Notebook

Submitting Batch Jobs to Modzy with Python SDK¶

In this notebook, we will use the Modzy Python SDK to submit a batch of data to a the Sentiment Analysis model for inferencing. We will generate a batch of data from Kaggle's Amazon Reviews dataset.

For more detailed usage documenation for our Python SDK, visit our GitHub page.

1. Environment Set Up¶

Create a virtual environment (venv, conda, or other preferred virtual environment) with Python 3.6 or newer.

Pip install the following packages in your environment.

modzy-sdk>=0.10.0

And install Jupyter Notebooks in your preferred environment using the appropriate install instructions.

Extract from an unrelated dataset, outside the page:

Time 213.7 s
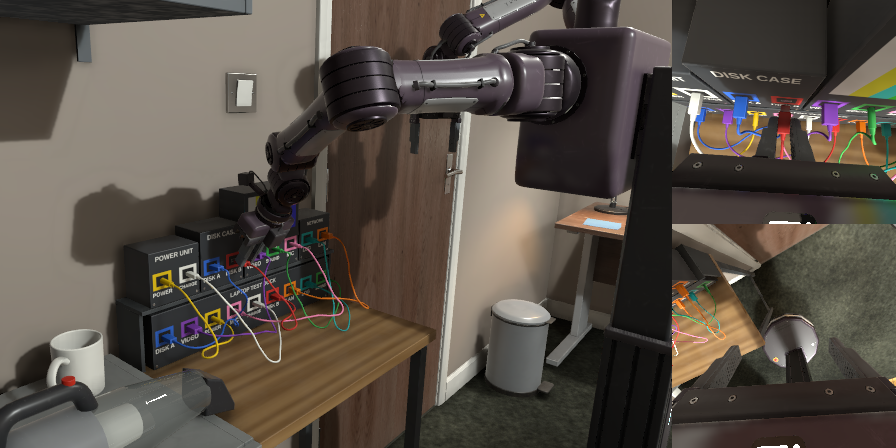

2. Import Modzy SDK and Initialize Client¶

Insert your instance URL and personal API Key to establish connection to the Modzy API Client

In [1]:

# Import Libraries
from modzy import ApiClient, error
from pprint import pprint

Initialize Modzy API Client¶

In [ ]:

# the url we will use for authentication
'''
Example: "https://test.modzy.url"
'''
API_URL = "https://<your.modzy.url>"
# the api key we will be using for authentication -- make sure to paste in your personal API access key below
API_KEY = "<your.api.key>"
    
# setup our API Client
client = ApiClient(base_url=API_URL, api_key=API_KEY)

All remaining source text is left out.